The fifth track on the album explores "the story of the watchmaker, the guy who is meticulous about his craft, but he never has any kind of emotional outburst, nor does he express violence or any extreme emotions whatsoever." It concerns "a couple who have been together for 50 years or more, purely because it was convenient and comfortable." Wilson explains that "The watchmaker ends up killing his wife and burying her under the floorboards of his workshop. But, of course, she comes back, because she’s been with him for 50 years; she’s not going to leave him now." The song concludes when "the wife comes back to take him with her, which", Wilson suggests, "is another classic ghost story, in a way." [5]
6. As for the closing, title track: The Raven that Refused to Sing is perhaps the most chillingly haunting ballad on this quite haunty album.
The title track explores the story of "an old man at the end of his life who is waiting to die. He thinks back to a time in his childhood when he was incredibly close to his older sister. She was everything to him, and he was everything to her. Unfortunately, she died when they were both very young." The man becomes convinced that a raven, who visits the man's garden, is something of "a symbol or a manifestation of his sister.
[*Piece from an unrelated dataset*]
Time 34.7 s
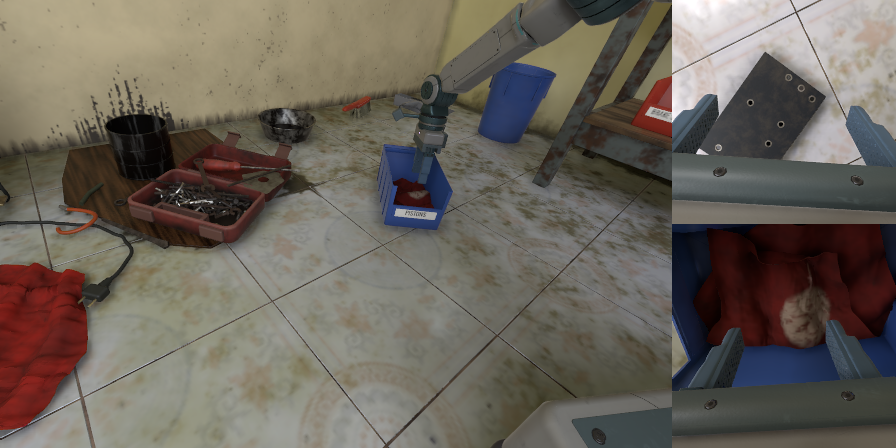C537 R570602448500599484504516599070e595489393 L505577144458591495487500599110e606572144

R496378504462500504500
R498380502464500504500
The thing is, his sister would sing to him whenever he was afraid or insecure, and it was a calming influence on him. In his ignorance, he decides that if he can get the raven to sing to him, it will be the final proof that this is, in fact, his sister who has come back to take him with her to the next life." [6]
See and hear for yourself:



The six indented comments above, quoted from Wikipedia, are in fact primarily sourced from a particularly illuminating interview with Steven (appearing two weeks ago in musicradar) in which he talks about the initial development of the project, and discusses the background to each song in turn and in generous detail.

The Bonuses

The second CD contains different versions of all of the main songs, curiously labelled "(demo)" - who on earth would demand a demo from an effective supergroup** like this? - together with one "unused idea", Clock Song. Were the pendulum percussion and the musical chimes regarded as too obvious, too Mellotron Scratch? Maybe it just couldn't be bent to inhabit the overarching and otherwise cohesive supernatural / ghost story / fear of mortality / end-of-life regret concept circle of the piece. Whatever the reason, it is indeed little more than a not-fully-developed idea, inessential, though not unpleasant.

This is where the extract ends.